Dick snorted. “I don’t do that anymore. I didn’t do much of that before, but…I don’t do that anymore. No just, busy helping settle my daughter here. It’s a big move, and still…getting used to everything.” he said sipping the coffee. Lopez ahhed. “I forgot, you have a daughter now. Weird to think.” she mused. “How old is she again?”
“Ten.” Dick said.
“Ohh…fourth or fifth grade?” Lopez asked.
Dick paused. “Um, fifth, I think. She’s just turned ten, feels like but she’ll be eleven soon. I think…”
“Oh nice. What school?” Lopez asked.
“BlüdhavenPrep.” Dick said, “First day in a week or so.”
“Nervous?”
“Oh, I dunno, she’s kinda excited.”
“I’m taking about you, Grayson.” Lopez said, smirking.

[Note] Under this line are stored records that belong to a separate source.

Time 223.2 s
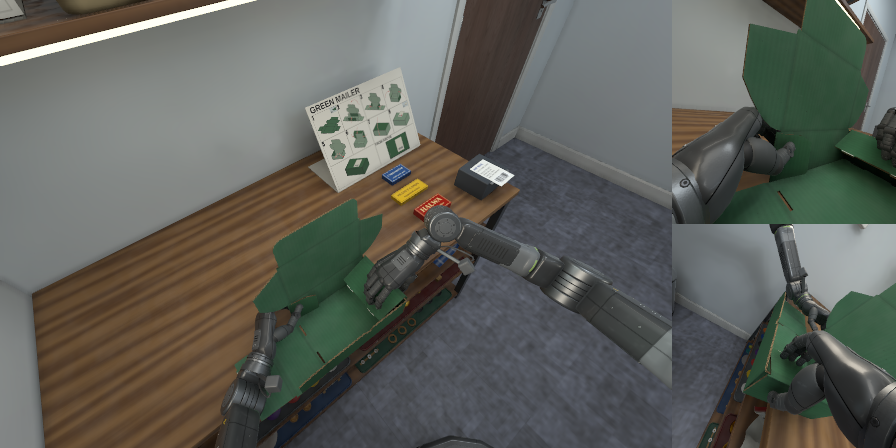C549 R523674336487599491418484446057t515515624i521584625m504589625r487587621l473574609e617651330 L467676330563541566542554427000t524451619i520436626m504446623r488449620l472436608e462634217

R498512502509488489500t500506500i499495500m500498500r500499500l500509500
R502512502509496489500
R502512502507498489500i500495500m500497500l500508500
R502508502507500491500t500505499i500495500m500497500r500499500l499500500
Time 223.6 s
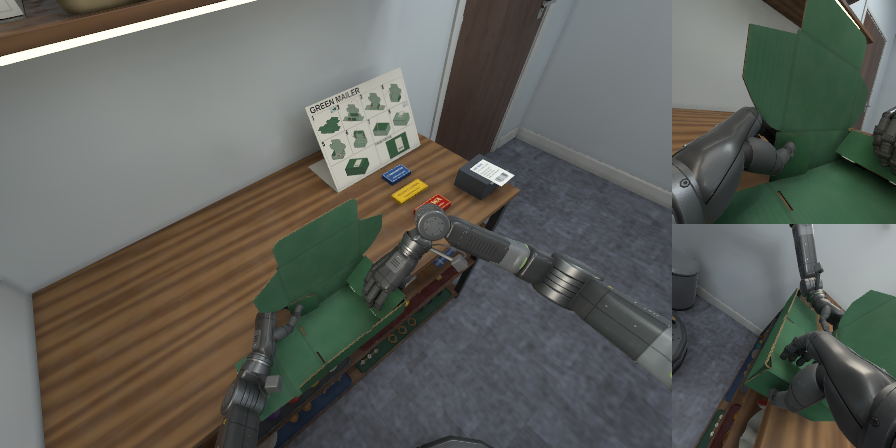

“That obvious?” Dick said sheepishly.
Lopez snorted. “Yeah, I mean. You’re very…overprotective. I’m not saying it’s a bad thing, I’m just saying, that’s who you are, it’s like every first parent with a baby, you know? They bump the baby’s head for the first time and they rush them to the ER. It’s adorable.”
“I’m not that bad.” Dick mumbled.
“Oh? Really?” Lopez said, walking lifting the police tap for him. “You check your home security like every fifteen minutes.”
“I don’t have a sitter, yet. Mrs Henderson, my neighbour checks in on her.” Dick mumbled. “And I don’t…she needs…someone I can trust, that she can trust. And--”
“You are a new parent, one who missed bumping baby’s head the first time,” Lopez said gently.
“Yeah.” Dick sighed, shuffling on his feet, pulling out his phone, checking the home security, nothing, Mary was still sleeping. Lopez smiled. “Don’t worry, you didn’t miss much, baby phase is just puking and sleeping and diapers.” she said waving it off. “How long as she been with you again?”
“Um, well Mary came to me when she was around nine, then she turned ten and eleven is approached. It will be, a year in a few weeks. But, it’s the first time I’ve got her on my own now. Before it was all-”
“Rich guy stuff, butlers and a thousand siblings and the glamorous life of Bruce Wayne’s ward.” Lopez half sang.
“Pretty much.” Dick said
Lopez snorted. “Welcome to single parenthood, Dick Grayson, I do not evny you.”
The roof door, as predicted, was unlocked. The morning sky was a sheet of low, gray wool, the city sounds muffled. He walked to the edge, the exact spot. The pavement far below was now marked with official outlines and the focused activity of death investigators.
“Nothing up there but pigeons and bad decisions.” Lopez said, looking down. “Hell of a height. Think he was pushed?”
“Maybe?” Dick said, looking around. “No note…no…nothing…” His phone vibrated. A text.
Mary: woke up. heated the drink. it’s good. case bad?
Mary: suicide? Or murder? At the docks right? Same docks?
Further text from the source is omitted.